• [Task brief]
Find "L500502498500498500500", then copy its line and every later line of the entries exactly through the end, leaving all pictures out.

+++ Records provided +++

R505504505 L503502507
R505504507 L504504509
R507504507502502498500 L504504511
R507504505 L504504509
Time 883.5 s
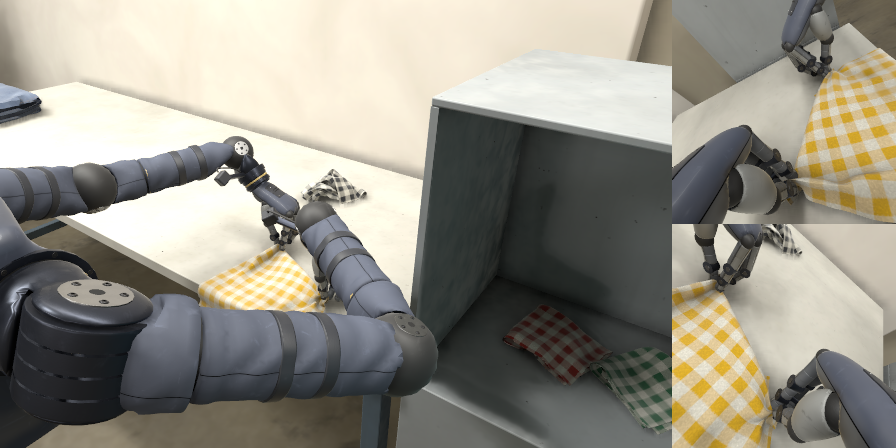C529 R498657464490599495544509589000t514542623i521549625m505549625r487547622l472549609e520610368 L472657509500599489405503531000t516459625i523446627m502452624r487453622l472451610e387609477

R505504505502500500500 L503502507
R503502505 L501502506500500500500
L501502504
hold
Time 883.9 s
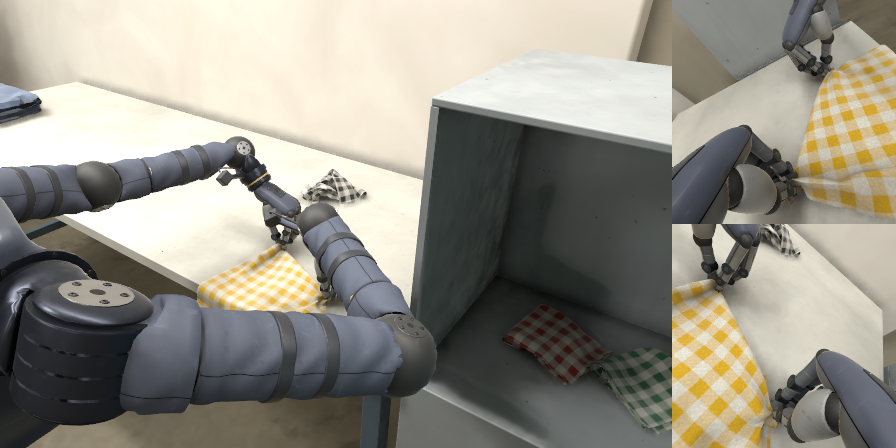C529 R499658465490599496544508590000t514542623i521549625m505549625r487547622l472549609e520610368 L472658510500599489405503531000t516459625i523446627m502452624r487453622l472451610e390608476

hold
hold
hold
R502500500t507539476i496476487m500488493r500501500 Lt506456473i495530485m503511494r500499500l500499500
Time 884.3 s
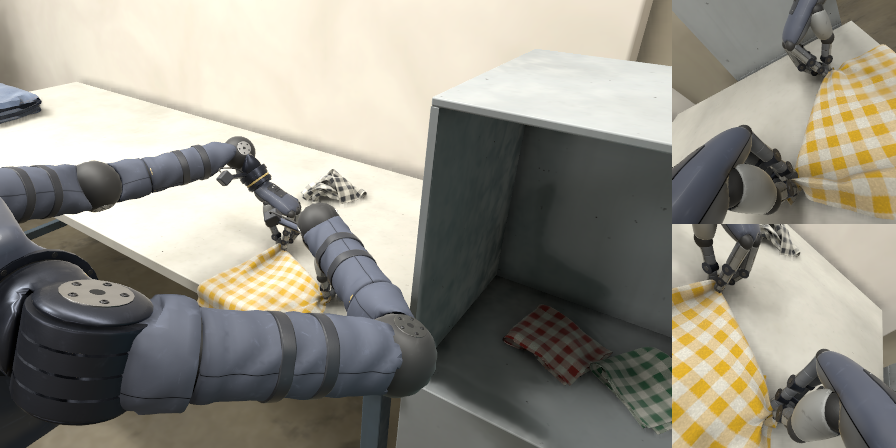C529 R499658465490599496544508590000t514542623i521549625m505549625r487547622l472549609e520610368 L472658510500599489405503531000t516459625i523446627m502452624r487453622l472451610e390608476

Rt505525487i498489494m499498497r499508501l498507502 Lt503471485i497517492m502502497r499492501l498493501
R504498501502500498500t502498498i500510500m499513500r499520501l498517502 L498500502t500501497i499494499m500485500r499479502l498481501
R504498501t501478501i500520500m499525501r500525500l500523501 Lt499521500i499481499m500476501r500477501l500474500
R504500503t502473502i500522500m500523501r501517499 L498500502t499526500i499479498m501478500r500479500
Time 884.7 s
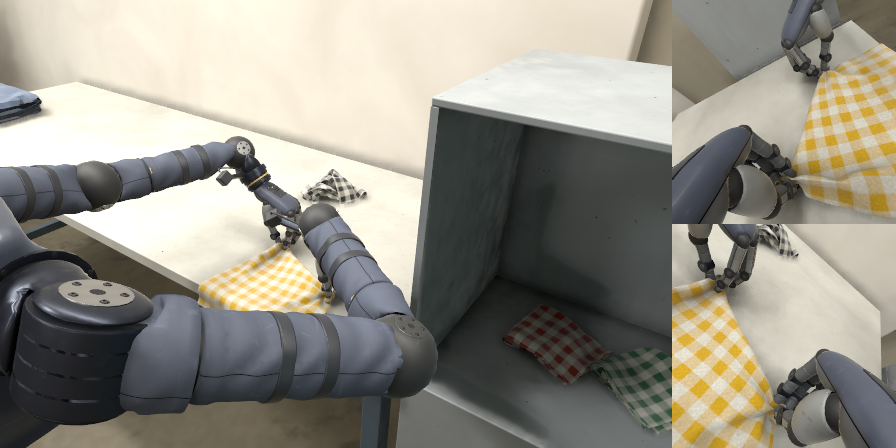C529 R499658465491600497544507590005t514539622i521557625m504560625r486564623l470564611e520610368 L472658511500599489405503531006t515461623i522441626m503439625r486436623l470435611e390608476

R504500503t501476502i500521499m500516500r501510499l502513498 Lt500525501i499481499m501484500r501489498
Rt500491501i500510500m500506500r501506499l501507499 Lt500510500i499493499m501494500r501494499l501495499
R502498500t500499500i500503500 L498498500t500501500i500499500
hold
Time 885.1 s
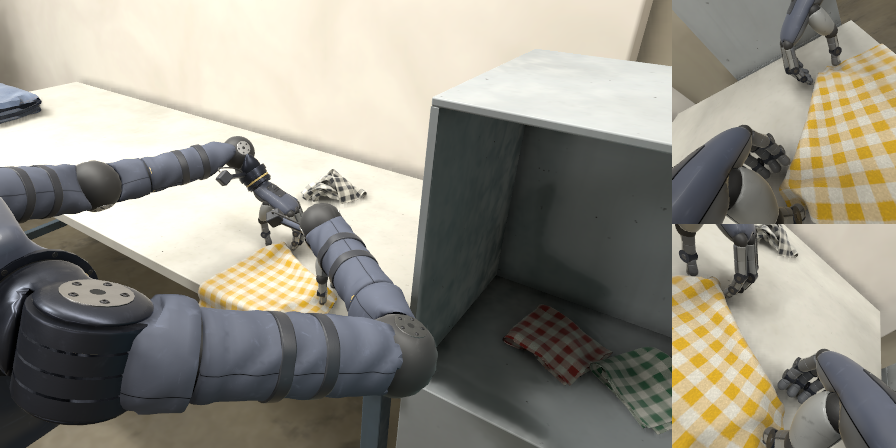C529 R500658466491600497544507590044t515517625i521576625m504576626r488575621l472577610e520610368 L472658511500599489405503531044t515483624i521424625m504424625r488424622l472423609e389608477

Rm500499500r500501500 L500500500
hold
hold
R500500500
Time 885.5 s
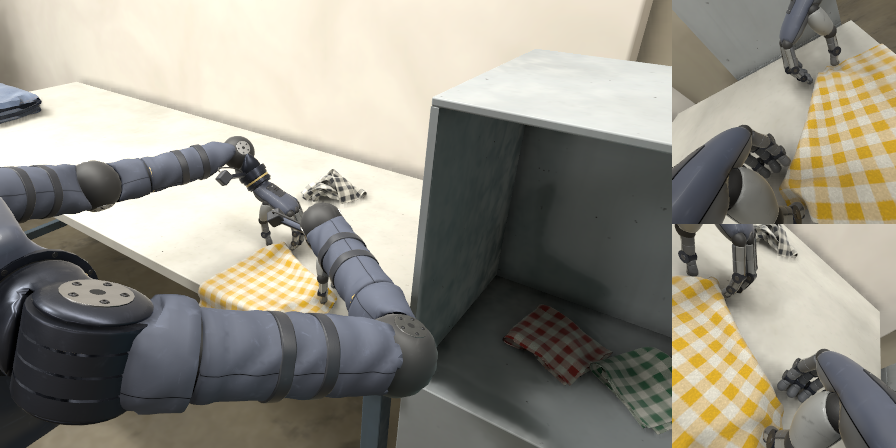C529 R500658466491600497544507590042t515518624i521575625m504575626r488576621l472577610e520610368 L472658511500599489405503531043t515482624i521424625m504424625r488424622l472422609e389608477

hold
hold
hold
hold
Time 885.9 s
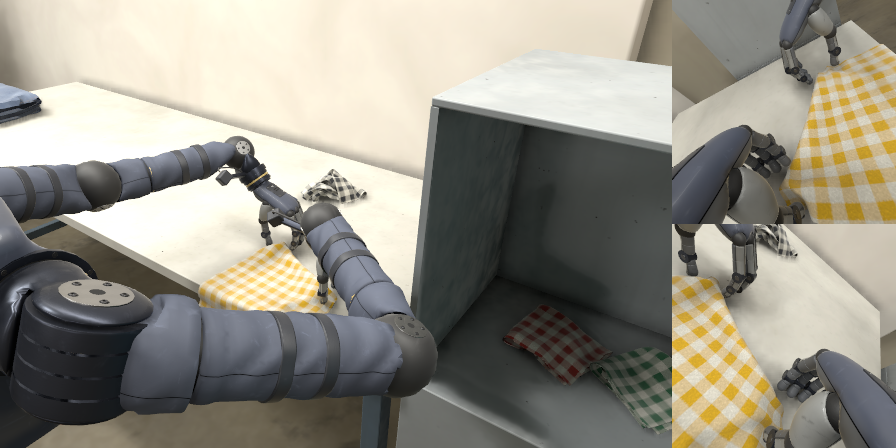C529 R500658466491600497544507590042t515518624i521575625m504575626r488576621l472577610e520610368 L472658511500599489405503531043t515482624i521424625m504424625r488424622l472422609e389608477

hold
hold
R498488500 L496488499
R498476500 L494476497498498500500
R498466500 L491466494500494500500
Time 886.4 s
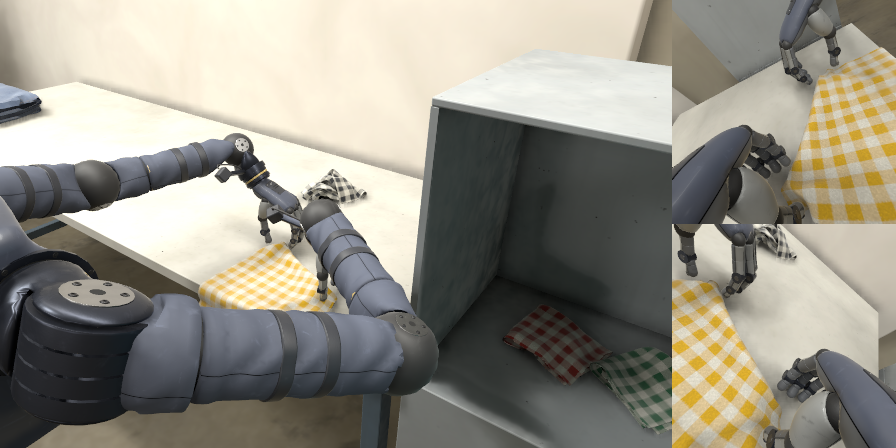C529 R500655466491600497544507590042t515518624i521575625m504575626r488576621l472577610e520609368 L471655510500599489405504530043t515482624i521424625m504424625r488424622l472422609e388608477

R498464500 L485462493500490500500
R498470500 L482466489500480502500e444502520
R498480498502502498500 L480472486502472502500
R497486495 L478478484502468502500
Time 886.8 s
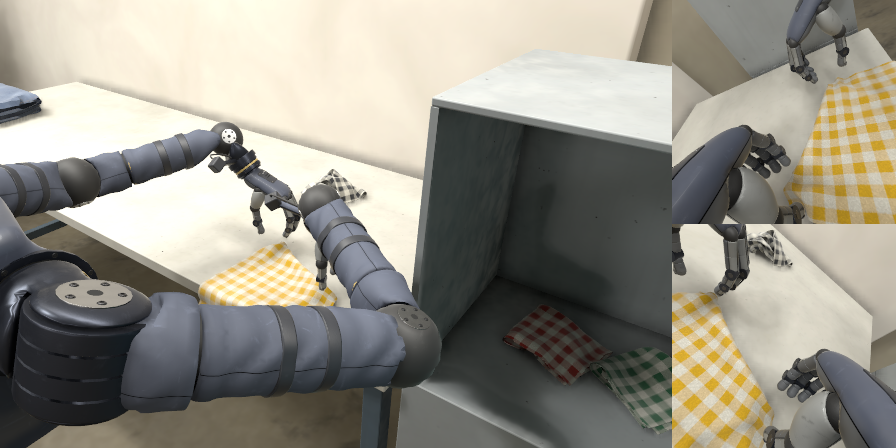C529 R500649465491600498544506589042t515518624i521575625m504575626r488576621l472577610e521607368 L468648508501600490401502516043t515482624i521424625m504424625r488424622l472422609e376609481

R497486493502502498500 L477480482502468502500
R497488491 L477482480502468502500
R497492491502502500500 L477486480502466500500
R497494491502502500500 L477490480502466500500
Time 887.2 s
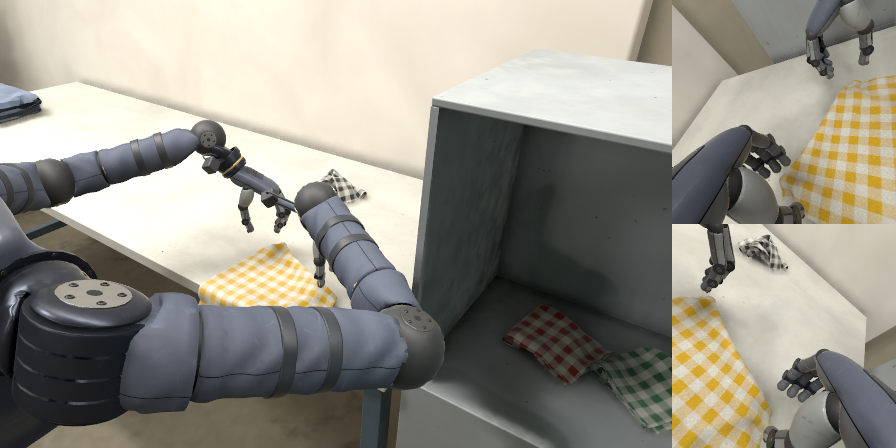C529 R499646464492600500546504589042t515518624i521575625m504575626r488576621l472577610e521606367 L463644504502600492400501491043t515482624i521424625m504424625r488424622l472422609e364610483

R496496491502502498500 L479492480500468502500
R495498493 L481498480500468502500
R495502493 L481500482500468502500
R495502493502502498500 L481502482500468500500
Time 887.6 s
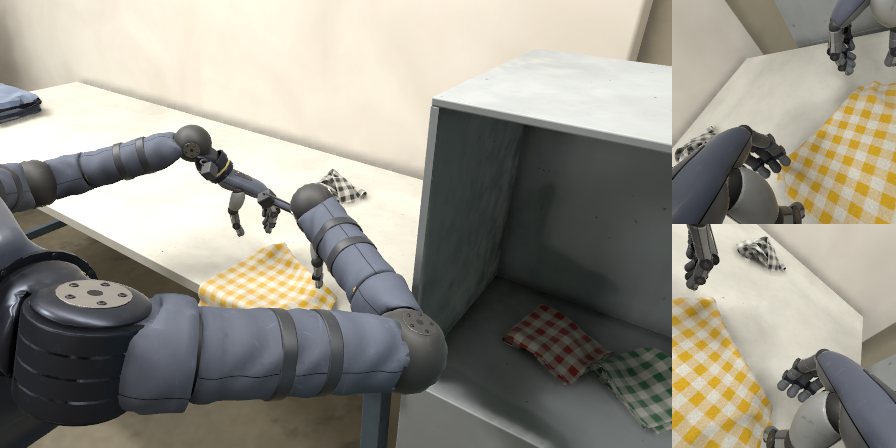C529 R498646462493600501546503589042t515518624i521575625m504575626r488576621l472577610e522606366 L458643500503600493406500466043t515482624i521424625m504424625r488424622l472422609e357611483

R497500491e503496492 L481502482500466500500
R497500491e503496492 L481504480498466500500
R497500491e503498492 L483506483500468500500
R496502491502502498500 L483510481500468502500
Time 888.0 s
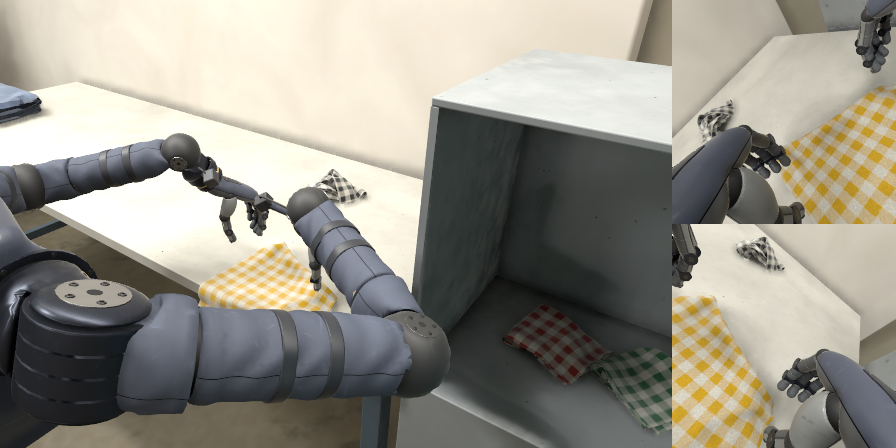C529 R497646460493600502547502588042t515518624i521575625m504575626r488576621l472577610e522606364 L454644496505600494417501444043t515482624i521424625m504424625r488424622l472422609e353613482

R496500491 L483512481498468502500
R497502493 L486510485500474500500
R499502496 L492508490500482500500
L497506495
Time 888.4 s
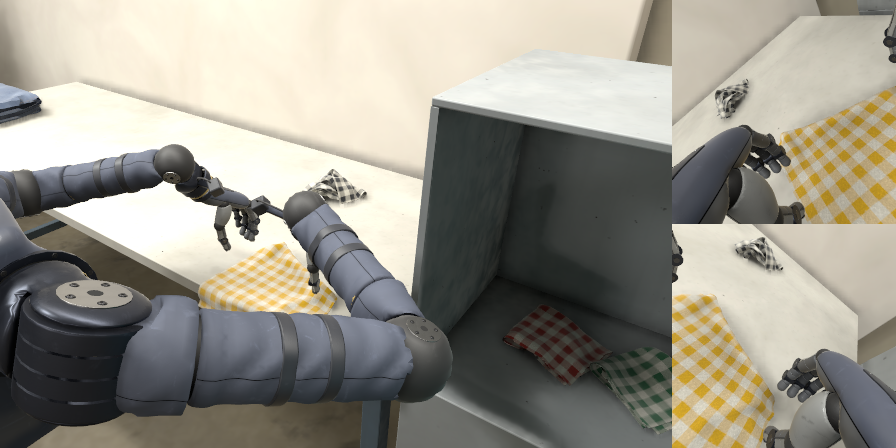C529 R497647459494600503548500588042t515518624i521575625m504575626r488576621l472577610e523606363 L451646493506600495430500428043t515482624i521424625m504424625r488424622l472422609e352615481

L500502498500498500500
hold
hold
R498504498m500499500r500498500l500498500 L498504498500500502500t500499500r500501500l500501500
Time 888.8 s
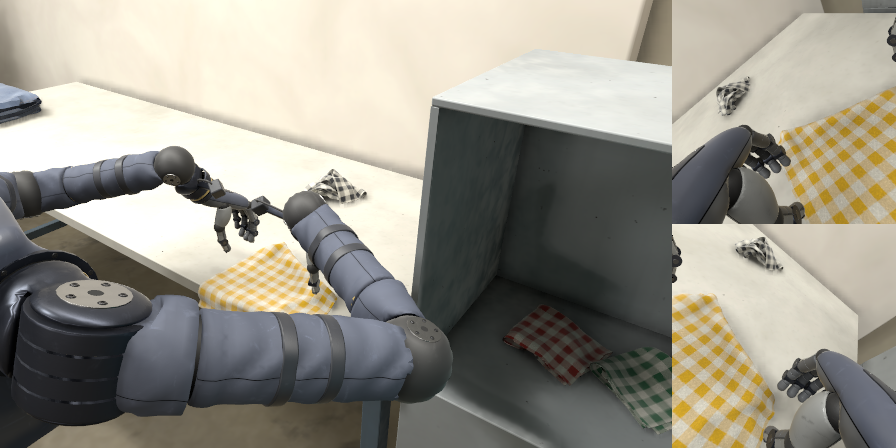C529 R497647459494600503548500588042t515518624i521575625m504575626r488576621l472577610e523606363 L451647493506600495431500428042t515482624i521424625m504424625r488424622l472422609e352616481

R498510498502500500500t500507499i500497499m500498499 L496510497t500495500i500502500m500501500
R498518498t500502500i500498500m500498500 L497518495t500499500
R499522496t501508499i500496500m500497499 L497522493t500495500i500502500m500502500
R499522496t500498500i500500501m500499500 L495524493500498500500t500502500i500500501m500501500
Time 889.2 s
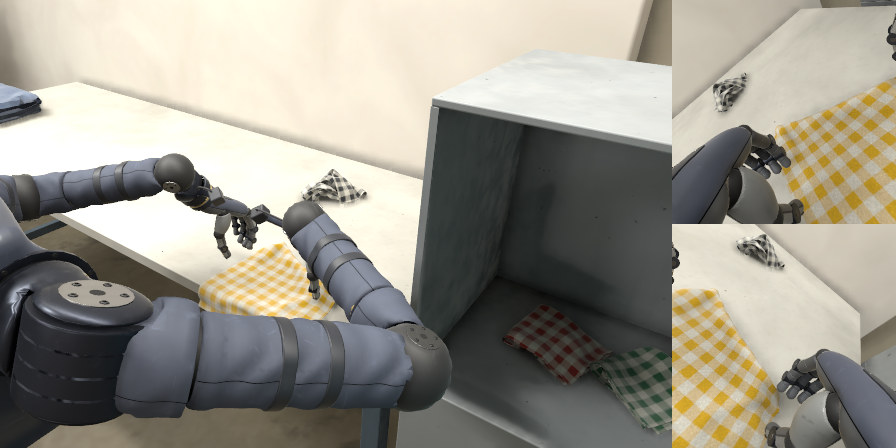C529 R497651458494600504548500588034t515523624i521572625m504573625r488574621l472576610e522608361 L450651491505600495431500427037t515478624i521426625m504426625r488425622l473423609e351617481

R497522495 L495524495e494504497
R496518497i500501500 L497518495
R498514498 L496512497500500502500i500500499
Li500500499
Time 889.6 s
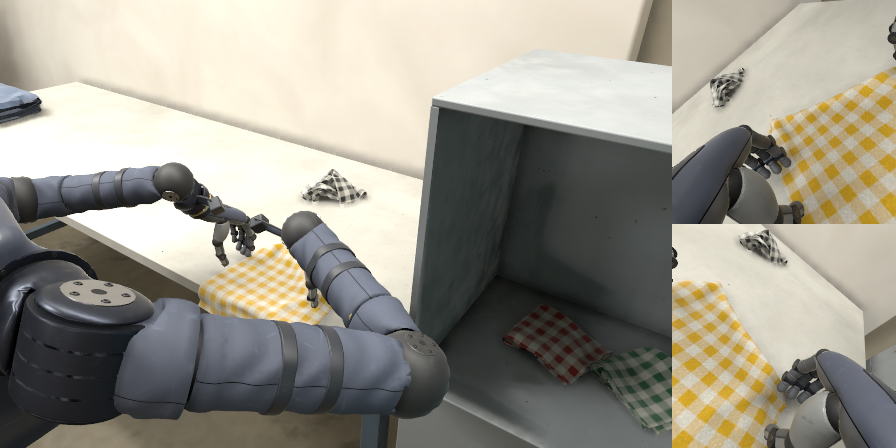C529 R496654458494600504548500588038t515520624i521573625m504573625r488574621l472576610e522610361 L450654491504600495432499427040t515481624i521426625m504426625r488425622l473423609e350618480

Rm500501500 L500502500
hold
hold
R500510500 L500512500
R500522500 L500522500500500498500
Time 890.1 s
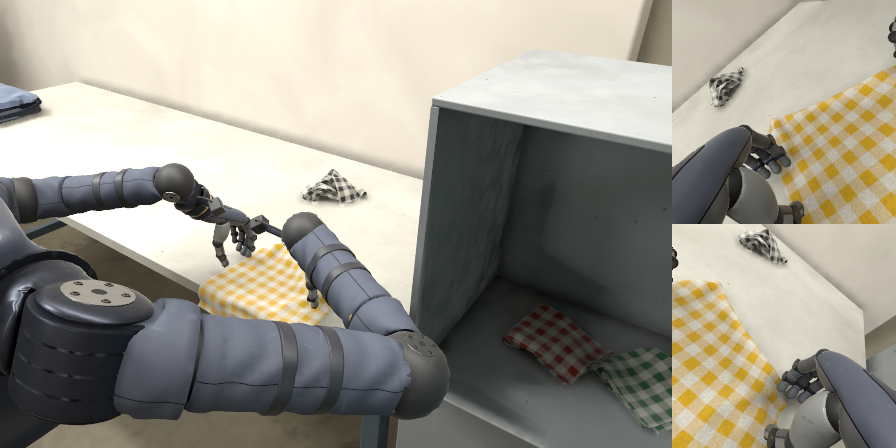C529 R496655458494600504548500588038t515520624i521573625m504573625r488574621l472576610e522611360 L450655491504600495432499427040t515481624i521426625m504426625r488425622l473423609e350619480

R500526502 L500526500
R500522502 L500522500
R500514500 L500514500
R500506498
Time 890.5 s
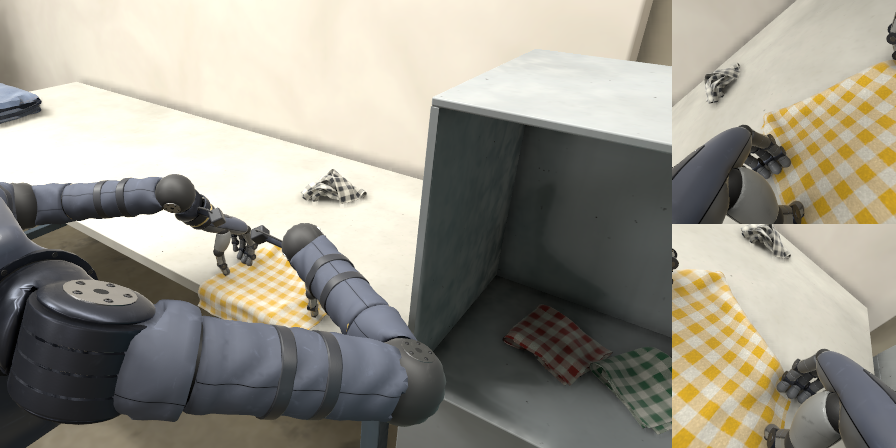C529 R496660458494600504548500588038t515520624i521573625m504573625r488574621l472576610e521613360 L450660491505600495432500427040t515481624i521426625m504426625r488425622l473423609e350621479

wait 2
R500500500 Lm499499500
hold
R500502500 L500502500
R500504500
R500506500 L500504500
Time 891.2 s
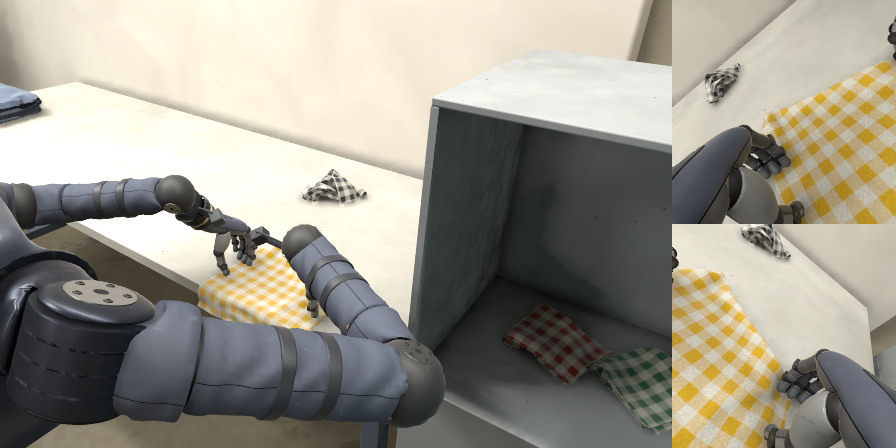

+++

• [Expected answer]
L500502498500498500500
hold
hold
R498504498m500499500r500498500l500498500 L498504498500500502500t500499500r500501500l500501500
Time 888.8 s
C529 R497647459494600503548500588042t515518624i521575625m504575626r488576621l472577610e523606363 L451647493506600495431500428042t515482624i521424625m504424625r488424622l472422609e352616481

R498510498502500500500t500507499i500497499m500498499 L496510497t500495500i500502500m500501500
R498518498t500502500i500498500m500498500 L497518495t500499500
R499522496t501508499i500496500m500497499 L497522493t500495500i500502500m500502500
R499522496t500498500i500500501m500499500 L495524493500498500500t500502500i500500501m500501500
Time 889.2 s
C529 R497651458494600504548500588034t515523624i521572625m504573625r488574621l472576610e522608361 L450651491505600495431500427037t515478624i521426625m504426625r488425622l473423609e351617481

R497522495 L495524495e494504497
R496518497i500501500 L497518495
R498514498 L496512497500500502500i500500499
Li500500499
Time 889.6 s
C529 R496654458494600504548500588038t515520624i521573625m504573625r488574621l472576610e522610361 L450654491504600495432499427040t515481624i521426625m504426625r488425622l473423609e350618480

Rm500501500 L500502500
hold
hold
R500510500 L500512500
R500522500 L500522500500500498500
Time 890.1 s
C529 R496655458494600504548500588038t515520624i521573625m504573625r488574621l472576610e522611360 L450655491504600495432499427040t515481624i521426625m504426625r488425622l473423609e350619480

R500526502 L500526500
R500522502 L500522500
R500514500 L500514500
R500506498
Time 890.5 s
C529 R496660458494600504548500588038t515520624i521573625m504573625r488574621l472576610e521613360 L450660491505600495432500427040t515481624i521426625m504426625r488425622l473423609e350621479

wait 2
R500500500 Lm499499500
hold
R500502500 L500502500
R500504500
R500506500 L500504500
Time 891.2 s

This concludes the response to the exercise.